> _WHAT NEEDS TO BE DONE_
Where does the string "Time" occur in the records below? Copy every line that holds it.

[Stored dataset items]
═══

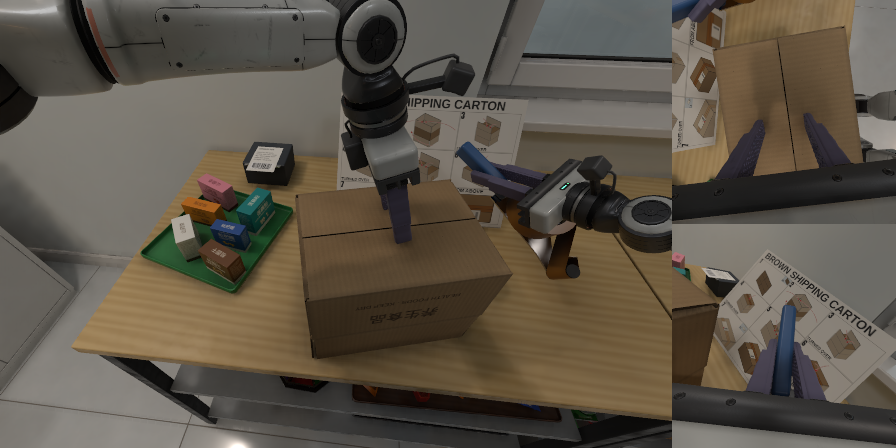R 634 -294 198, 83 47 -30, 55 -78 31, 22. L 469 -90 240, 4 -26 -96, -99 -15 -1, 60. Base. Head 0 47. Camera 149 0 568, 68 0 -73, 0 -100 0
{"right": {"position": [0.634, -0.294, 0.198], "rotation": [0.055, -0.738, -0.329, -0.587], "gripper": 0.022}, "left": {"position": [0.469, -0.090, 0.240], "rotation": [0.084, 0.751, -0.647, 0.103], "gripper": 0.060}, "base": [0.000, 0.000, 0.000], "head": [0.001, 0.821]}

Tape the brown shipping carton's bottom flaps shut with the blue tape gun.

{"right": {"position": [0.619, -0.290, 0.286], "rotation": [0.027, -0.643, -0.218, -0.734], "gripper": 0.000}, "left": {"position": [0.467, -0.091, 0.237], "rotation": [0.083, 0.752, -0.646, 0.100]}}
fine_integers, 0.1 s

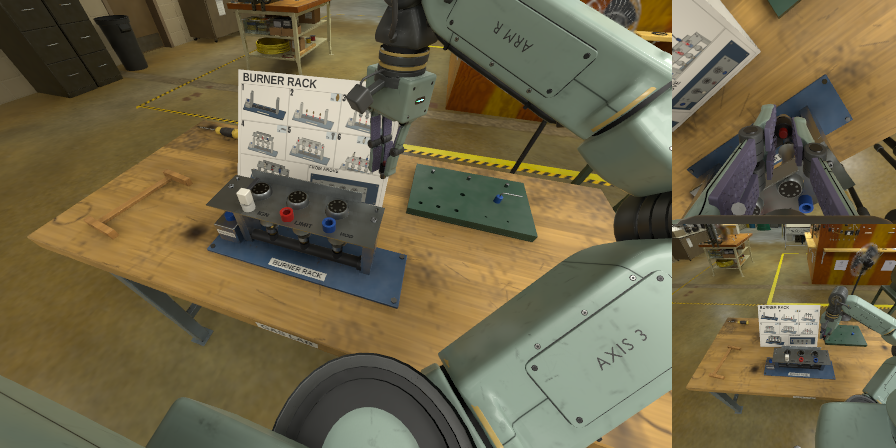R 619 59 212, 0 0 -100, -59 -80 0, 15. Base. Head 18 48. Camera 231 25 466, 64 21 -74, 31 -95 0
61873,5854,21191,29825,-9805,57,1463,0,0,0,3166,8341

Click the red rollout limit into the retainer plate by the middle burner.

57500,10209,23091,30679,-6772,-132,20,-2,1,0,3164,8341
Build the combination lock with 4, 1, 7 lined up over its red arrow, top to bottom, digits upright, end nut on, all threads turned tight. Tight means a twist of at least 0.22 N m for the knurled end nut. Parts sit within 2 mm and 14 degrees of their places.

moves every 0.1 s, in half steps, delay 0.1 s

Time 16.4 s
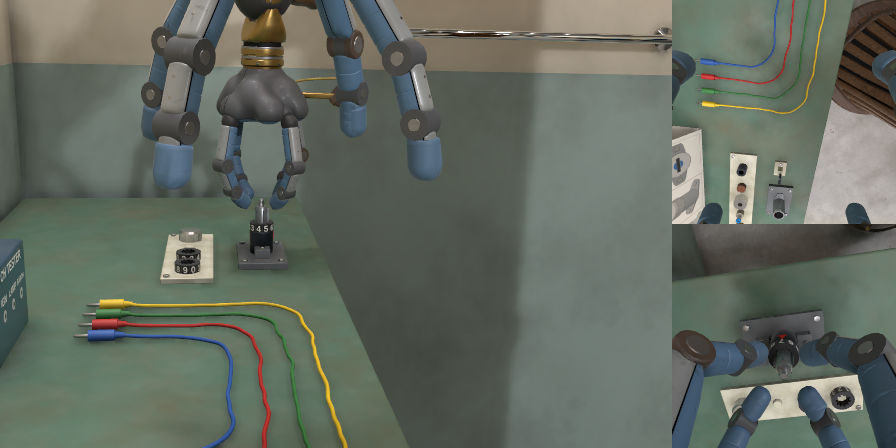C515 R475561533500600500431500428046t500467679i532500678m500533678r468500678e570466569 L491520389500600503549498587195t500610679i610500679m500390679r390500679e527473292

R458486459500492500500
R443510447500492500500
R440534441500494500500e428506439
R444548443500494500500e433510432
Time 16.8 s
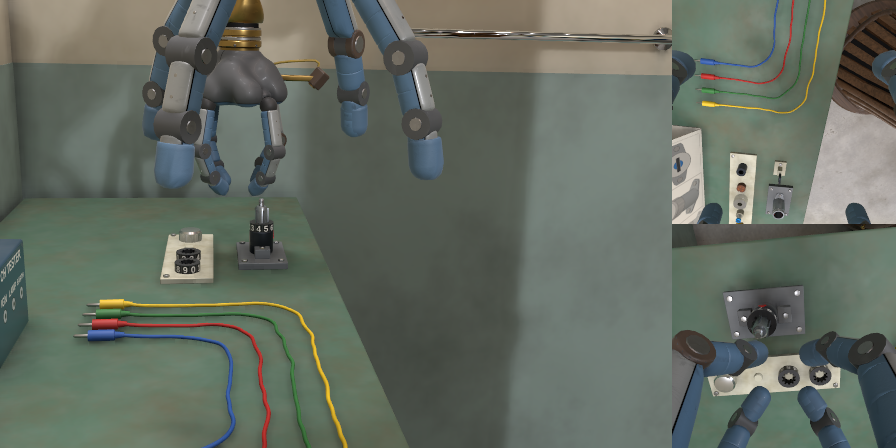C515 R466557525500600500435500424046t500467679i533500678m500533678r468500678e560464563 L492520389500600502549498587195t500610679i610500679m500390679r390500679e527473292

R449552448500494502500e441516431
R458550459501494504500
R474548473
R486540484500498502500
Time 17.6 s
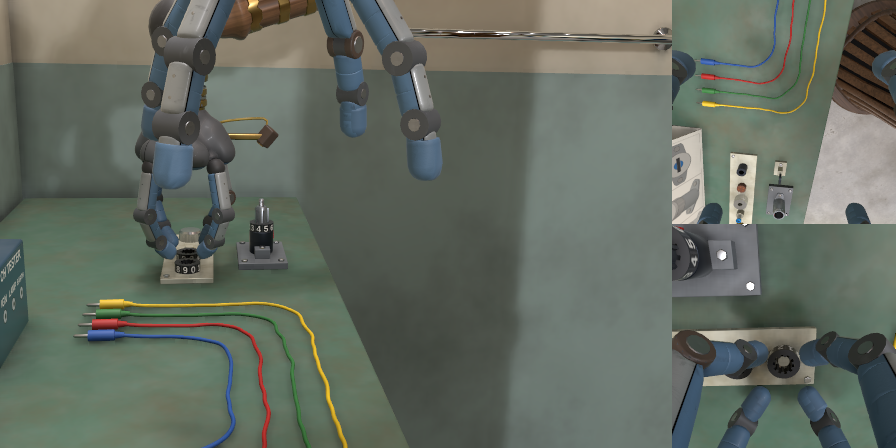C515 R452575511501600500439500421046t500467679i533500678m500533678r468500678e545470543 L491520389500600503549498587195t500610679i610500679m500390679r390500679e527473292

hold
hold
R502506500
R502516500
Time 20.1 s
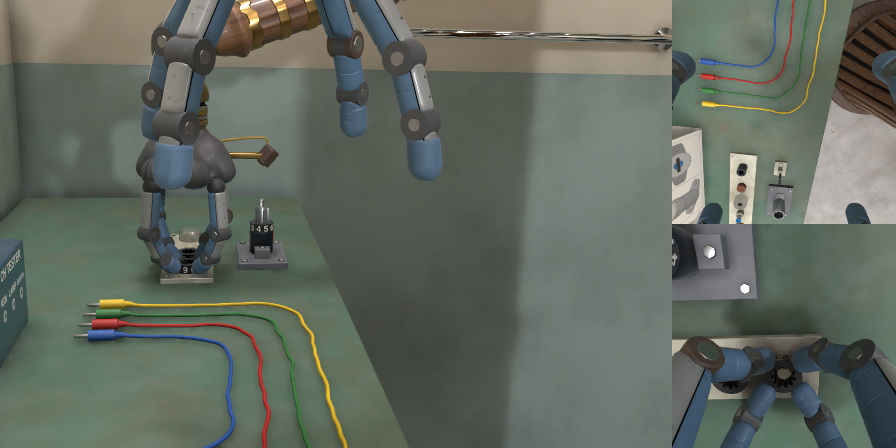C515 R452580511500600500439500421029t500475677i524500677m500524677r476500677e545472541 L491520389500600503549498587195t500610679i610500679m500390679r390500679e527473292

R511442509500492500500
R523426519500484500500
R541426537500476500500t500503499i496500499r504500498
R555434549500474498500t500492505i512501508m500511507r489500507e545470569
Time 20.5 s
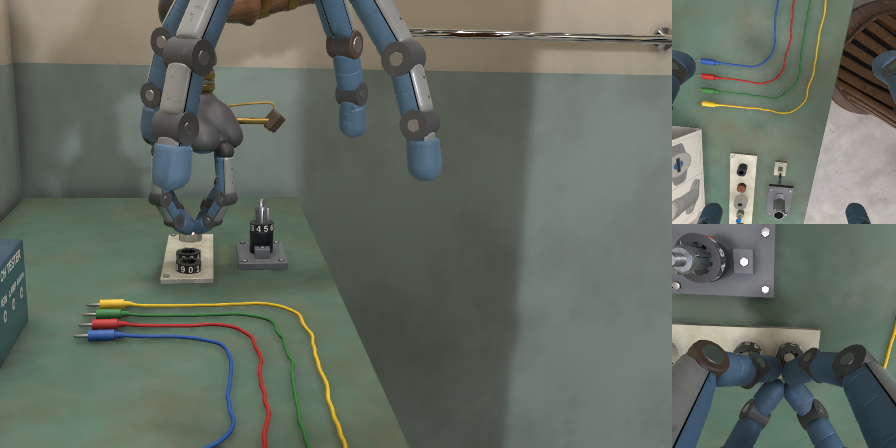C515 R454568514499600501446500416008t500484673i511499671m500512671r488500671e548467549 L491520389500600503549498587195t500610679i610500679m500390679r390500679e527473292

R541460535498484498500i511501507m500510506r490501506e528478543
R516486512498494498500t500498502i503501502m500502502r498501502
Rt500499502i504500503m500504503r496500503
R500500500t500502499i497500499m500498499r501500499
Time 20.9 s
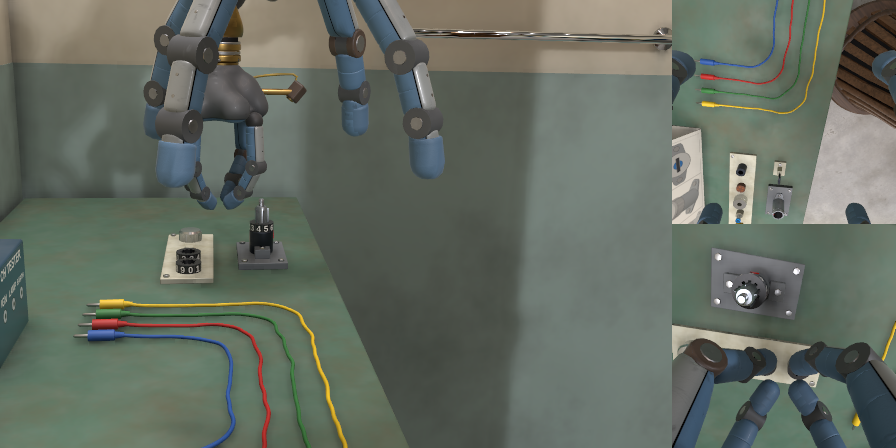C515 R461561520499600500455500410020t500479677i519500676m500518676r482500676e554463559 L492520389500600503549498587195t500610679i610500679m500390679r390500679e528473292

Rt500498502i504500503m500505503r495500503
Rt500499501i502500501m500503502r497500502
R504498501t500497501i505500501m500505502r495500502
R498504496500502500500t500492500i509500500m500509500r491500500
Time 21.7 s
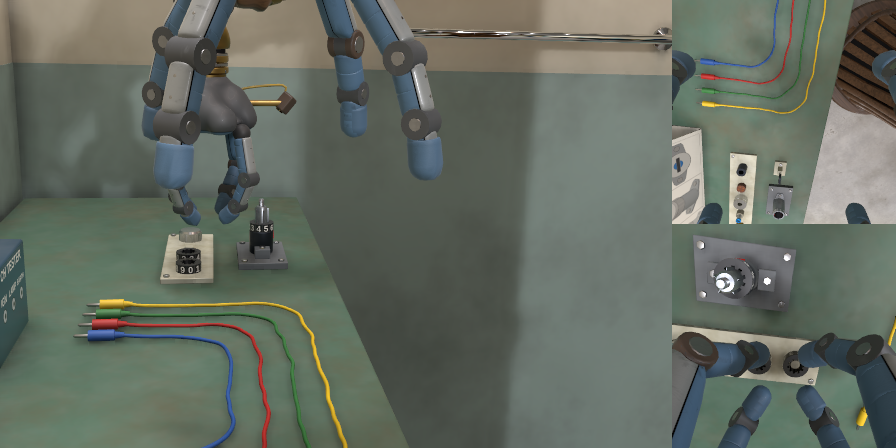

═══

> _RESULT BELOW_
Time 16.4 s
Time 16.8 s
Time 17.6 s
Time 20.1 s
Time 20.5 s
Time 20.9 s
Time 21.7 s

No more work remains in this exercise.